Last week, a group of students on campus resorted to this Holocaust-comparison activism when they presented a pro-life display that they cleverly referred to as the “Genocide Awareness Project.” By juxtaposing images of aborted fetuses with those of victims of Nazi victims, the display managed to reduce both abortion and the Holocaust to mere symbols, providing no context for understanding the complex issues involved in either.
Pro-lifers have referred repeatedly to the “abortion Holocaust,” but they are not the only advocates to evoke Nazi tyranny in an effort to justify a cause. Animal rights organizations such as People for the Ethical Treatment of Animals (PETA) have often compared animal slaughter houses to the Nazi concentration camps. PETA even launched a “Holocaust on Your Plate” awareness campaign.

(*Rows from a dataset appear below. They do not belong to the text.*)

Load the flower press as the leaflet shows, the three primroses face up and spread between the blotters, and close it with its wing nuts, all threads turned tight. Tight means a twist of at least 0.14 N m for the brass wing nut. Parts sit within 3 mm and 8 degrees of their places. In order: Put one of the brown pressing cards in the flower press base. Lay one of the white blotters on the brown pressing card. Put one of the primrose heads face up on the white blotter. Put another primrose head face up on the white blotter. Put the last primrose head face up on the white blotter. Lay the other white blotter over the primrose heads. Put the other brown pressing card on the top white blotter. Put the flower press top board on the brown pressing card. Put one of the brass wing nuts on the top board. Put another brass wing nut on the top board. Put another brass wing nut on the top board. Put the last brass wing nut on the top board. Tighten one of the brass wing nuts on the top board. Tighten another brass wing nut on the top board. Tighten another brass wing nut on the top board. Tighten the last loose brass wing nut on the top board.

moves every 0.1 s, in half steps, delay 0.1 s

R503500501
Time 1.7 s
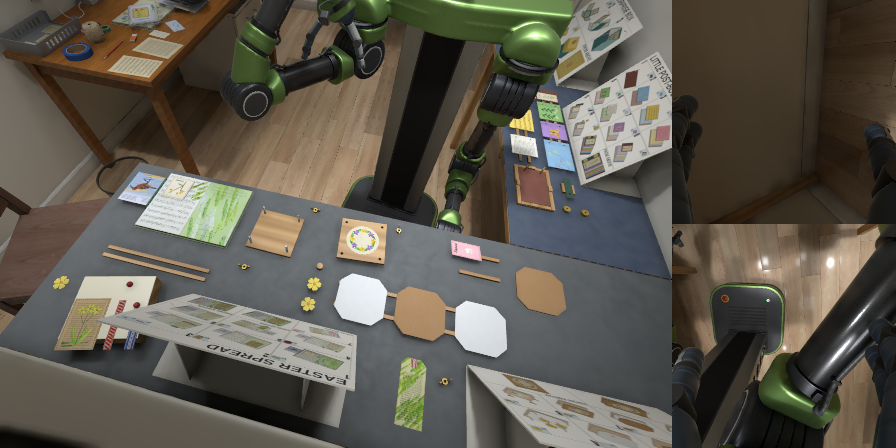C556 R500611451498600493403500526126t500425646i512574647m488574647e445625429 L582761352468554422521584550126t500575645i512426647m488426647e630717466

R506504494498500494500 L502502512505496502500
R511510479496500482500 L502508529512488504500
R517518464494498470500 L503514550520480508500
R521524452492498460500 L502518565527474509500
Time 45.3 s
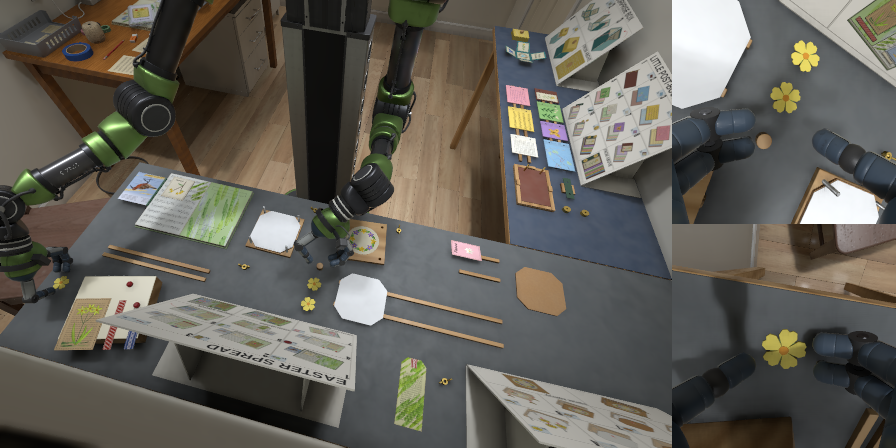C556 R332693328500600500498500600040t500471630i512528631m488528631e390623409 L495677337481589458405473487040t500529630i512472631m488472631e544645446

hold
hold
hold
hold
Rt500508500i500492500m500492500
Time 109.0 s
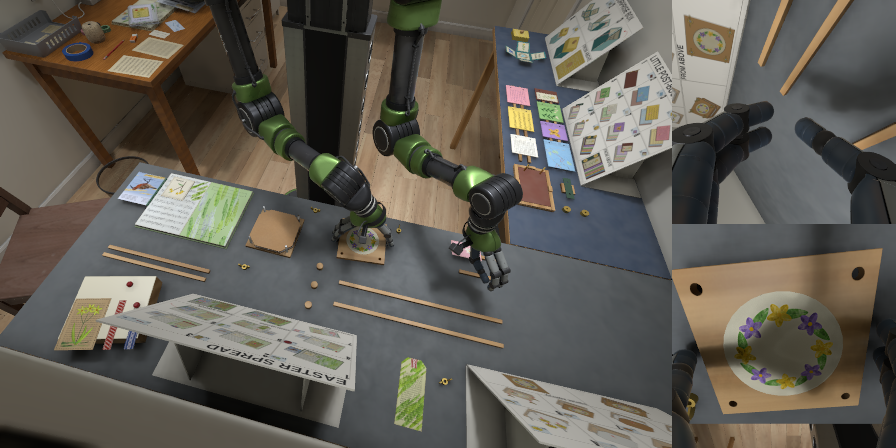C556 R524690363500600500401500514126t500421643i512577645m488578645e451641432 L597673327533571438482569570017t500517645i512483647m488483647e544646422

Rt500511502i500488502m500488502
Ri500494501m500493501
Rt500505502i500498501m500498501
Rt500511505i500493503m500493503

At the start of the recent U.S. invasion of Iraq, a handful of war dissenters carelessly tossed around analogies that compared George Bush to Adolf Hitler. Interestingly, at the same time, television networks aired specials that examined Hitler’s rise to power. Ads for these programs, which ran conveniently during coverage of the war, suggested that the path to Hitler’s power was paved by nations hesitant to take early military action against the dangerous dictator. I suppose it was inevitable that someone would compare Saddam to Hitler.
All these Nazi analogies are undoubtedly problematic. They allow our already weak sense of historical understanding to disintegrate further until the Holocaust is reduced to a simple icon of evil. Furthermore, they muddle our collective ability to grapple with the complexities of current issues. Activists, in shoddy attempts at conveying the gravity of their causes, appropriate and exploit this historical imagery, thereby reducing the horrible and complex atrocities of events like the Holocaust to mere symbolism.

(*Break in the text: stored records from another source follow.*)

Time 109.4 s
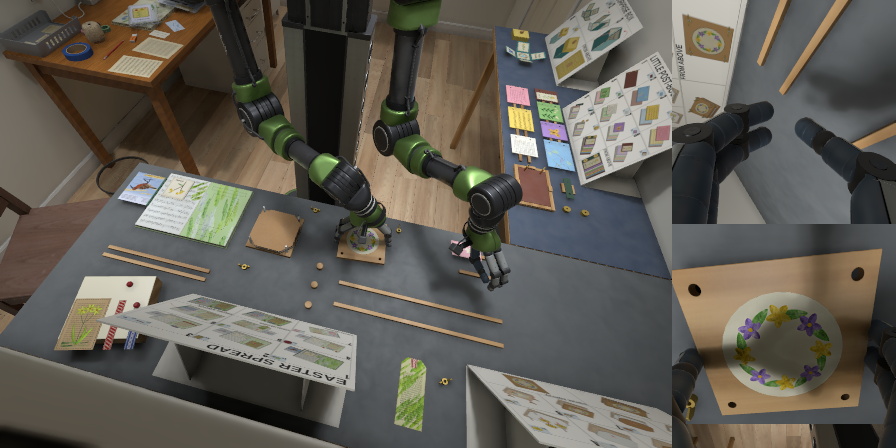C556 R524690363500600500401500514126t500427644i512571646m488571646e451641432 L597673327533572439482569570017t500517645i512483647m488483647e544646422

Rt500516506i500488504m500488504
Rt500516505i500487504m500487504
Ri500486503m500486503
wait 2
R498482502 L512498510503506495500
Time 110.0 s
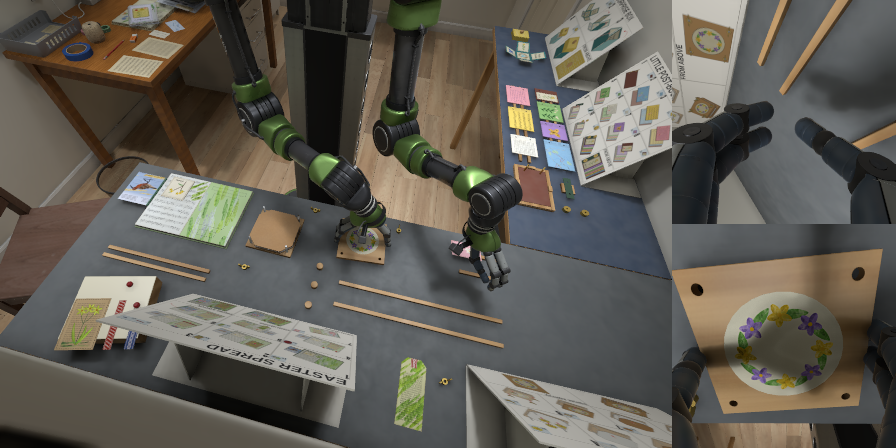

Interestingly, the “Genocide Awareness Project” advocates threw a few additional historical images into their display. Furthering the emotionality of their cause, they compared aborted fetuses to Ku Klux Klan victims and Planned Parenthood to al-Qaida. Like the Holocaust analogies, these comparisons effectively reduced complex historical events to symbols, manipulating them into support for an anti-abortion effort.
While these ridiculous analogies were effective in creating a stir, they weren’t exactly successful in sparking thoughtful discussion about abortion and reproductive rights. In fact, more people seem to be discussing the group’s approach and their free speech rights than their pro-life ideology.
Perhaps, though, thoughtful discussion wasn’t really the objective. Like the other advocates trying to push their opinions, the Students for Life resorted to Nazi imagery for its shock value. They did manage to raise eyebrows, but they failed to raise awareness of the complex issues involved in both abortion and the Holocaust.